USask provides virtual care during pandemic
When an outbreak of COVID-19 caused travel restrictions to be instituted in northern Saskatchewan in May, residents’ access to health care services were limited—especially for expectant mothers.
By Kristen McEwenA University of Saskatchewan (USask) team found a way to utilize existing technology to provide prenatal care for pregnant women who were unable to leave the community of La Loche due to the lockdown.
“Virtual care has come to the forefront because patients can’t see their physicians in person,” said provincial department head of surgery Dr. Ivar Mendez (MD) of USask’s College of Medicine. “One of the issues we were confronted with was how to provide prenatal care to pregnant women who needed ultrasounds when there’s no ultrasound system in La Loche.”
More than 30 women were in need of prenatal ultrasounds during the lockdown in La Loche, located nearly 600 kilometres northwest of Saskatoon.
Fortunately, Mendez and his team were able to quickly deploy a prenatal tele-robotic ultrasound system to provide care for acutely ill patients, children and expectant mothers. The technology provided patients with the diagnostic services needed, without increasing their risk of exposure to COVID-19 by travelling to Saskatoon.
Mendez and the research team pioneered the use of this novel technology three years ago in a research project in Stony Rapids, Sask. They have been using this technology in northern remote Saskatchewan communities ever since. The multidisciplinary team is composed of Drs. Scott Adams (MD), Paul Babyn (MD) and Brent Burbridge (MD) from diagnostic imaging, ultrasound technologists Nadine Kanigan and Shawna Piche and Dr.

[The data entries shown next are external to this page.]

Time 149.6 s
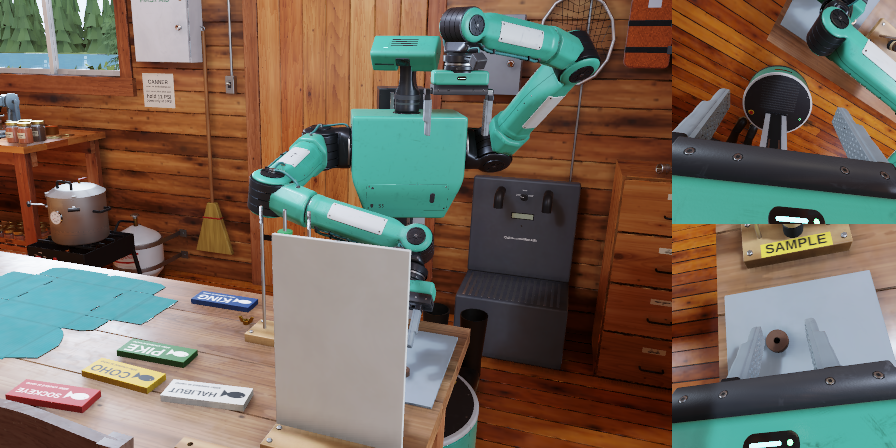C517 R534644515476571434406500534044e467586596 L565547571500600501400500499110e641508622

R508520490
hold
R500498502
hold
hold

Veronica McKinney (MD), director of Northern Medical Services.
When residents need an ultrasound, they go to their local clinic and a technician connects via video conference with a sonographer in Saskatoon who can manipulate the robotic ultrasound probe remotely.
In La Loche, some of the ultrasounds conducted were critical in determining patients’ treatment, and even saving pregnancies.
“The big risk was the women travelling individually to Saskatoon,” Mendez said. “They could have contracted COVID-19 because both mother and child were particularly vulnerable.”
From finding child care to travelling for hours, it was challenging for pregnant women to leave their community to receive the health services they needed, Mendez added.
“It was clear that it was a great advantage to our patients to not leave their community and have the ultrasound done in their own community,” he said.
In the midst of the pandemic, virtual care has become a necessity for patients in remote communities—especially in the case of prenatal care.
As a result of this experience, there are plans for ultrasound system health services to be available in several remote northern communities in the future, Mendez said.
“We demonstrated we can provide an important diagnostic service in the middle of an area where COVID became an outbreak, and also provided the prenatal care that mothers need,” Mendez said.
Being able to use this technology as a viable way to provide diagnostic care during the pandemic to underserviced and remote populations would not have been possible if the research program hadn’t already been in place at USask, Mendez said.
The basic research that took place was necessary to develop the technology, supported by the Saskatchewan Centre for Patient-Oriented Research, and the Saskatchewan Health Research Foundation.
“Once this pandemic is over, whenever that’s going to be, virtual care is going to be a mainstream way for us to provide health care to the population, not only in Saskatchewan, but the world,” Mendez said.
The Robotic Ultrasound equipment that was deployed in La Loche was financed by Leslie and Irene Dubé via the Royal University Hospital Foundation.